Step 3: Critically consider placement
- BAC: I considered whether the CV had a natural home where the branch and level of depth accommodate the new term. (e.g., Natural subjects easily accommodates Squirrels). I also had additional qualifications, discussed in step 4.
- AAT: Consider whether the hierarchical placement of the term within AAT aligns with corresponding placement in the CV. For example, opus vermiculatum (mosaic processes) sits in a process branch directly under mosaic in AAT. This context is aligned with the Techniques branch as a child to Mosaic.
Step 4: Determine placement qualifications
- BAC and AAT: The qualification for placing a term in the CV was based on review of the branches’ top terms to determine contextual meaning of the term being placed. A good example was the placement of African in the Culture/Civilizations branch because I wanted to underscore the cultural aspect of the term’s scope. It is African Culture described in the BAC resource http://www.bacarchive.org.uk/items/show/4208, not African anything else. Thus, the branch’s top term drove the context of descendent terms. This is why Africa-Historical under Regions is completely different than African under Civilizations and why I settled on the placement of the latter. Note that in my initial tagging in component 1 I did settle on Africa-Present_Day. This part of the exercise gave me an opportunity to properly refine this by adding a more suitable term.
An ontology can be an extremely useful tool for giving users access to unique relations that exist between topics and items as they appear within a collection. It can help answer questions about content, visualize relationships to explore, and offer links to related resources available elsewhere. For example, the Object properties I added to link Artists with Movements or Time_Periods could be used to find related material based on the artist, the movement (genre), or the artistic period of time, or any combination of these items.
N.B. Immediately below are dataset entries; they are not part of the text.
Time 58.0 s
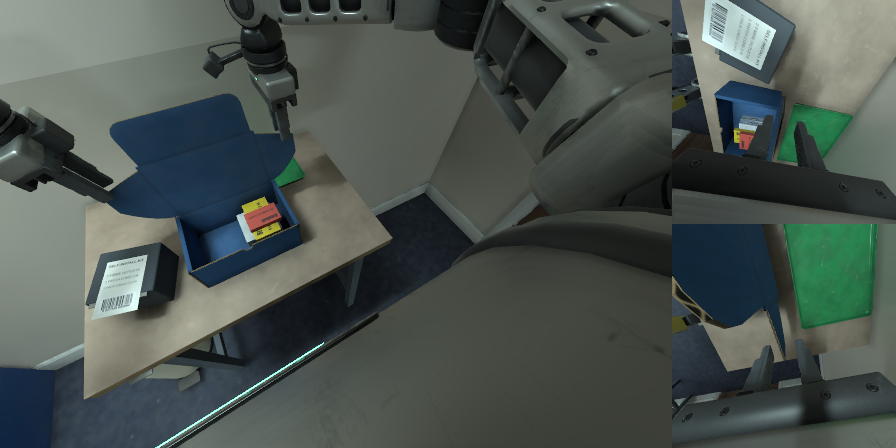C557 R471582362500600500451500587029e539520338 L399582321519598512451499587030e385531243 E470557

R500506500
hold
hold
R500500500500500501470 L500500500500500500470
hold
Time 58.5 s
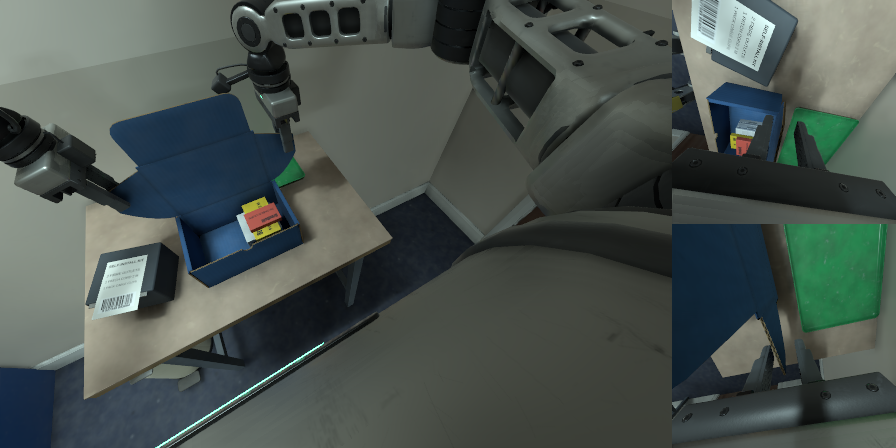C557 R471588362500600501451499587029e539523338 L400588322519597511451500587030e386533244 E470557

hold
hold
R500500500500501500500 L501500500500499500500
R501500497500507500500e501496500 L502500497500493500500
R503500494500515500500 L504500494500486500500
One can discover knowledge without even really knowing what specifically to look for. This is the value of ontologies over other, less complex controlled vocabularies. Although crowdsourcing is a useful tool for enhancing the degree to which an ontology is relevant to users, given its potential complexity, control should be centralized. Otherwise, people can make different decisions, for example, about what needs to be a class vs. an instance, and that will lead to inconsistencies. That said, incorporating machine learning to source terms would lead to better integration from more dispersed sources and meet the criteria of the predefined logic outlined by the ontology’s complexity.